Pellegrino's Synthi AKS

SynthiDescription

THIS AUCTION is for a Synthi AKS Music Synthesizer made in England by E.M.S. (London) Ltd. It’s an analog synthesizer with a unique design for functional communication that is achieved via a patch matrix. Signal and control inputs are found along the vertical axis and sources, treatments, and the joy stick controller are found along the horizontal axis. What that means is that every function in the system can communicate with every other function in the system. And it came be done quickly; all it takes is inserting a patchpin in the matrix. The upshot is that it’s an instrument that encourages experimentation by communicating well internally as well as externally by way of a row of jacks across the top that accept both line level and mic level audio signals as well as providing both signal and control outputs.

INCLUDED in the sale are the original set of 22 patchpins, 2 of the orignal “Presto Patches”, and 12 pages of schematics that cover everything from the power supply to the dynamic keyboard.
Also included is a custom-built travel case for the Synthi designed to withstand the rigors of the road especially the baggage gorillas. It was built by an old-world case builder in San Francisco pointed out to me by Gordon Mumma, a collaborator and electronic music pioneer.

THE INSTRUMENT has been in my care (Ron Pellegrino, pioneer in the electronic arts of sound and light -
http://www.ronpellegrinoselectronicartsproductions.org/ ) from the beginning.
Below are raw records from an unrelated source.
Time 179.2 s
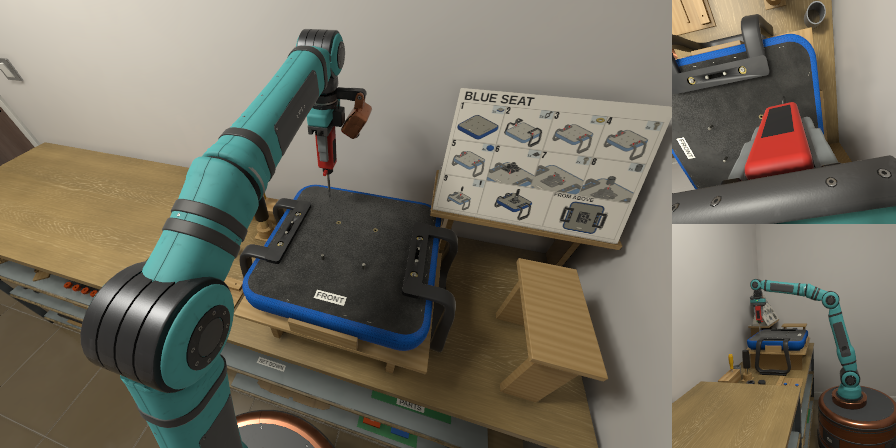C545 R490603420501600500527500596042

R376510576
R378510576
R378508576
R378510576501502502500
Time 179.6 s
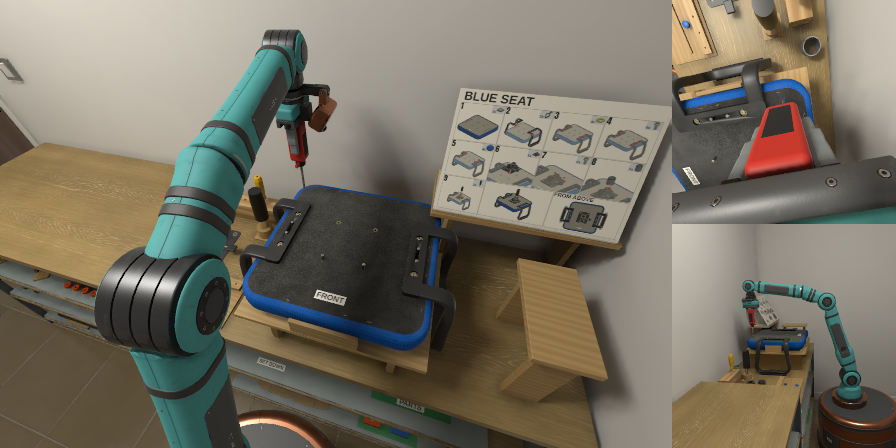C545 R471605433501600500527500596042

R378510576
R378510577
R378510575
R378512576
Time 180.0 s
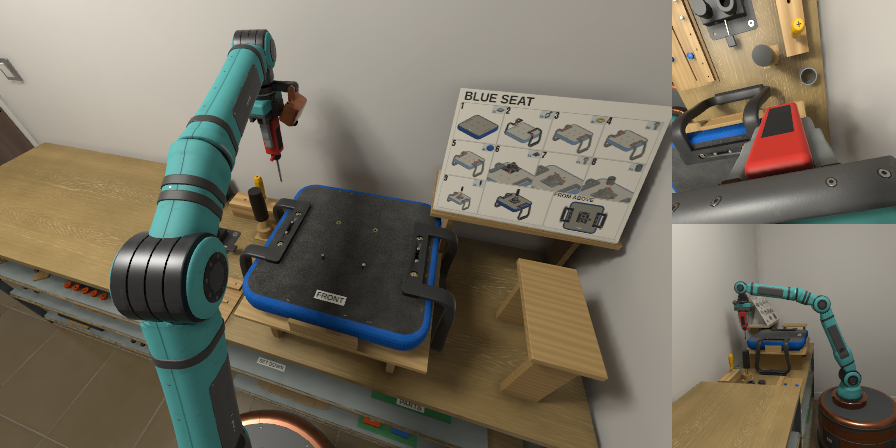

Early in 1973 I acquired the instrument to be part of my road performance system that included two Synthi AKS synthesizers, an ARP 2600, and a specially designed box of Buchla 200 Series modules. You can see that system on my site at http://www.ronpellegrinoselectronicartsproductions.org/Pages/YourOwnVoiceB.html. That was a system designed for ease of cross-patching so that the final sound product would be unique rather than identifiable as a sound from any one particular synthesizer. The expression “Sound Design” did not come on the scene until the 1980s but that’s exactly what was happening in the 70s under various names - I called what I did “instrument design” because I thought of the result as a higher order instrument. The flexiblity of the Synthi was perfect for my needs, both as part of larger sonic synthesis system and as a generator of the audio signals that drove my laser animator.

MY LIFE IN MUSIC SYNTHESIS started with analog synthesizers - the huge studio Moogs, the ARP 2600, the studio Synthi, and others. The Synthi AKS was the only analog synth I continued to play through the late 1990s. and that’s because it had features none of the others did. It’s portable so it became my regular carry-on airline companion. It has rock-solid stable oscillators with 5-turn pots which means you can finely and precisely tune to beats that go out to many seconds. The Filter/Oscillator generates a perfect sine wave which together with the stable oscillators made the Synthi the best instrument for driving the laser animation system of my visual music work. The Synthi is a tight, fast, accurate, and performable synthesizer that has fans across the music spectrum.

As with all my instruments - one owner; one player.

The Envelope Shaper functions as it should except that its lamp no longer lights up; that does not effect the control voltage it generates. The spring reverberation unit is not working possibly because I thought the “boing” sound it made was cheesey and I never used it ;-) Even as late as the early 1970s there were only two types of reverberation - the spring and a microphone picking up a speaker in a hall or room. Springs are springs and they always go “boing” which quickly became boring.

What’s called a keyboard is really a capacitance plate with a 2 and 1/2 octave piano keyboard painted on it. What I did and still do is use my fingers to drum on it to record and playback while I work the pots on the main body of the Synthi to change frequency, amplitude, and waveshape. What’s happening with the “keyboard” now is difficult to describe because it’s predictable only after you record and hear it. I personally prefer it that way but I’m obliged to say that it’s not functioning the way it was designed to function. It produces control voltages and triggers but they seem to have more of a mind of their own than of following dutifully your commands. Every other function on the Synthi is in perfect working order.